1David S. Broder, “Small Steps,” The Times-Picayune, April 28, 1996, p. B7.

2U. S. Congressional Budget Office, Cost Estimate of S. 6, Patients’ Bill of Rights Act of 1999 (as introduced), April 23, 1999, p. 3.

3For example, juries returned verdicts of $89.3 million and $120.2 million, respectively, in Fox v. Health Net in 1994 and this year in Goodrich v. Aetna U.S. Healthcare of California, Inc., which were lawsuits in state court against plans regulated by the state of California.

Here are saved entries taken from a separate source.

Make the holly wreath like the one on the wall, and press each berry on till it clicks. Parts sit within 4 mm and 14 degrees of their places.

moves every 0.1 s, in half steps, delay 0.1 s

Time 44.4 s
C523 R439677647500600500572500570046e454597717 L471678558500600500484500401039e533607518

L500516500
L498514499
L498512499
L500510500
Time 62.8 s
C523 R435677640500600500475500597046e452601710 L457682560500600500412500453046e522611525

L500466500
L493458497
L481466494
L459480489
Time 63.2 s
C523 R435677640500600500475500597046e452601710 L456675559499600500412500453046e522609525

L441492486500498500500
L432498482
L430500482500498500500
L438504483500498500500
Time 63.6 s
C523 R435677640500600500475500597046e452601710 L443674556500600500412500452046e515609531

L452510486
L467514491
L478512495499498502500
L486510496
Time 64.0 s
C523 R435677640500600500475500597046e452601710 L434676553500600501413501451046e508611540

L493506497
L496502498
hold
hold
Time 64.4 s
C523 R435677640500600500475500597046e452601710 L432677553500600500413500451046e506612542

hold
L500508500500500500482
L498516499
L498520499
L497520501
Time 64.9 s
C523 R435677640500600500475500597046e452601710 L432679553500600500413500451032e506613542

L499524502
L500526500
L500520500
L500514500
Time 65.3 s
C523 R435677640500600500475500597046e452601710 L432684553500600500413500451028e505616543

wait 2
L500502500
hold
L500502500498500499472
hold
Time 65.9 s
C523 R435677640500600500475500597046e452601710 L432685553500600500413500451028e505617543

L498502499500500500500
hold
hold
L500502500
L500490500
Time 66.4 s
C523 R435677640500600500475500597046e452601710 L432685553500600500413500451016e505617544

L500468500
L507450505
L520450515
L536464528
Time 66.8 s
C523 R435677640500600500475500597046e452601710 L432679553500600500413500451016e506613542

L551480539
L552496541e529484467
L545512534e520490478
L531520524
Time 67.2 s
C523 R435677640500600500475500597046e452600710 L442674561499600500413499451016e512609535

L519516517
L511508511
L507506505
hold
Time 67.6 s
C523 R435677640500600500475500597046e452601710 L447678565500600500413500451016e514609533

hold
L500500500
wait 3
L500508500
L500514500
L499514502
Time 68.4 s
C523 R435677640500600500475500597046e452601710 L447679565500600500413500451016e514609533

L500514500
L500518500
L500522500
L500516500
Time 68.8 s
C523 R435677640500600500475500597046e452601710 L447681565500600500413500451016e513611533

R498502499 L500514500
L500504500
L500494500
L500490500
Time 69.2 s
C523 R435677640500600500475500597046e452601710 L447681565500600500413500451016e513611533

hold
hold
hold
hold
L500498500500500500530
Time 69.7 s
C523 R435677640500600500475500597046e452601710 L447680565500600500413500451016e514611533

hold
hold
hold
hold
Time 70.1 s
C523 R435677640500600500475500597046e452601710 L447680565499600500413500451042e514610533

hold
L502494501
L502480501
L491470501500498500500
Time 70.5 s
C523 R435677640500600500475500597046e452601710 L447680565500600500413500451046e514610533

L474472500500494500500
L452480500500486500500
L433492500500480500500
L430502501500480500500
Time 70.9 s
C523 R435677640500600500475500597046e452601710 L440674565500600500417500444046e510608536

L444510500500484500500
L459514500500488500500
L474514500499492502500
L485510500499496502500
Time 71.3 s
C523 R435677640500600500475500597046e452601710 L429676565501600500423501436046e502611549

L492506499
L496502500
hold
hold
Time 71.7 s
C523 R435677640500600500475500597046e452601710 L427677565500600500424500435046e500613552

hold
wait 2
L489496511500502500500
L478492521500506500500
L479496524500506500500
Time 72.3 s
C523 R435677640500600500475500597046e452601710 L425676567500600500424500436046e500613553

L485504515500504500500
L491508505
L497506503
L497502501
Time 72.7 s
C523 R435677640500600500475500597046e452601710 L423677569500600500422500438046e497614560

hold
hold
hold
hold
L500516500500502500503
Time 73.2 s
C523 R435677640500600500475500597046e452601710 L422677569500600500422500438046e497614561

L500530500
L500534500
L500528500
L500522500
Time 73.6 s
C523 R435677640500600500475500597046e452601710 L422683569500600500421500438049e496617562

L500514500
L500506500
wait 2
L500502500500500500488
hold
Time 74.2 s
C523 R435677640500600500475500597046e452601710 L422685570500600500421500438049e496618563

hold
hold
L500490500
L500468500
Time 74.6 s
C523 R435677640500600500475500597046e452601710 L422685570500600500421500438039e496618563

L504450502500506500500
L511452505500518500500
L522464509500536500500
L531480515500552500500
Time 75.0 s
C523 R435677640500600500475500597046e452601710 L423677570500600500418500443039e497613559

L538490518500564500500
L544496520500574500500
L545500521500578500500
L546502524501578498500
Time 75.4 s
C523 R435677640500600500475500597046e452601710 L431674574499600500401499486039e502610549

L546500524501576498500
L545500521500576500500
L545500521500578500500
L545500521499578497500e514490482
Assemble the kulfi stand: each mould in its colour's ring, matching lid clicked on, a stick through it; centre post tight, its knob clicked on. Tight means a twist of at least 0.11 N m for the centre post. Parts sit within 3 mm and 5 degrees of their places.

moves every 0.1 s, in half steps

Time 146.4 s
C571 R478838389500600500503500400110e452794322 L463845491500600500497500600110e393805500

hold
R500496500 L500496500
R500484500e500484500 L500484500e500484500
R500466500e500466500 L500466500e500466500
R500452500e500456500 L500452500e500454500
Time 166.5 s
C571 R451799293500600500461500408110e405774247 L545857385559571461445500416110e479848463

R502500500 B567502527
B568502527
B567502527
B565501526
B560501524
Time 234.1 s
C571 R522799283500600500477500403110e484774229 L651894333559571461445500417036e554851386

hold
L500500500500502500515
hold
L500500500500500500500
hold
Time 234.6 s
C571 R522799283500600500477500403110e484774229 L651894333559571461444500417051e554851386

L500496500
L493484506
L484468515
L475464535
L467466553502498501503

4U.S. Congressional Budget Office, CBO’s Estimates of the Impact on Employers of the Mental Health Parity Amendment in H.R. 3103, May 13, 1996, p. 2,4. This estimate understates this effect, for it does not include the individual market, where consumers face higher premiums and are more sensitive to price increases.

5See Jon R. Gabel and Gail A. Jensen, “The Price of State-Mandated Benefits,” Inquiry, Vol. 26 (1989), p. 426-428; and Gabel and Jensen, “State Mandated Benefits and the Small Firm’s Decision to Offer Insurance,” Journal of Regulatory Economics, 4:4 (December 1992), p. 396.